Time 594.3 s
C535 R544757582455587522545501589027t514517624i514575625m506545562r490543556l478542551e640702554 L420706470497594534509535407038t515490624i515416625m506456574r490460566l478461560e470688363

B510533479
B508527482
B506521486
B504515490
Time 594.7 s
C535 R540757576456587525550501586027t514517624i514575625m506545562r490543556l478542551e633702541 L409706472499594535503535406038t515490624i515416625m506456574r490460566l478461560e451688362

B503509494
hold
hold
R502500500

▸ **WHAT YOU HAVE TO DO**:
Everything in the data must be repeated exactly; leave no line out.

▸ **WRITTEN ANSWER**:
Time 594.3 s
C535 R544757582455587522545501589027t514517624i514575625m506545562r490543556l478542551e640702554 L420706470497594534509535407038t515490624i515416625m506456574r490460566l478461560e470688363

B510533479
B508527482
B506521486
B504515490
Time 594.7 s
C535 R540757576456587525550501586027t514517624i514575625m506545562r490543556l478542551e633702541 L409706472499594535503535406038t515490624i515416625m506456574r490460566l478461560e451688362

B503509494
hold
hold
R502500500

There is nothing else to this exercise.